In 2012, a record was set for a stunt involving the highest skydive without deploying a parachute - Scottish Highers Physics - Question 4 - 2022

The successful execution of the stunt presents multiple challenges, primarily related to physics principles such as gravity, air resistance, and the physics of materials.

Gravitational Forces

The jumper experiences gravitational acceleration at approximately 9.81 m/s². As the jumper descends from an altitude of 730 m, they would gain significant speed due to gravity alone, making it imperative to control their descent.

Air Resistance and Drag

As the jumper reaches high speeds (up to 130 km/h), drag forces become significant.

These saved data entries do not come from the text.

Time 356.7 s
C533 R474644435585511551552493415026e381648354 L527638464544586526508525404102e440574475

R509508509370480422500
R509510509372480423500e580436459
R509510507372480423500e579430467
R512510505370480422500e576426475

The design of the wingsuit must minimize drag while maximizing lift, allowing for control and stability during free fall. A critical challenge is to maneuver in a way that adjusts their trajectory to land safely on a target.

Landing Mechanics

Landing on cardboard boxes requires precise calculations about the jumper's velocity and angle upon landing. The boxes must adequately cushion the landing to prevent injury. The physics of impact forces and the compression of the boxes must be considered to ensure that they dissipate energy effectively.

Timing and Coordination

The timing of the jump, the deployment of aerodynamic controls (like arms and legs), and the precision needed to hit a relatively small landing area all require advanced coordination.

Environmental Factors

Lastly, environmental factors, such as wind conditions at the landing site, could affect the trajectory and safety of the landing. The jumper must account for these factors throughout the descent.

Ultimately, a thorough understanding of these physics concepts, combined with careful planning and execution, is crucial for the success of such an extreme stunt.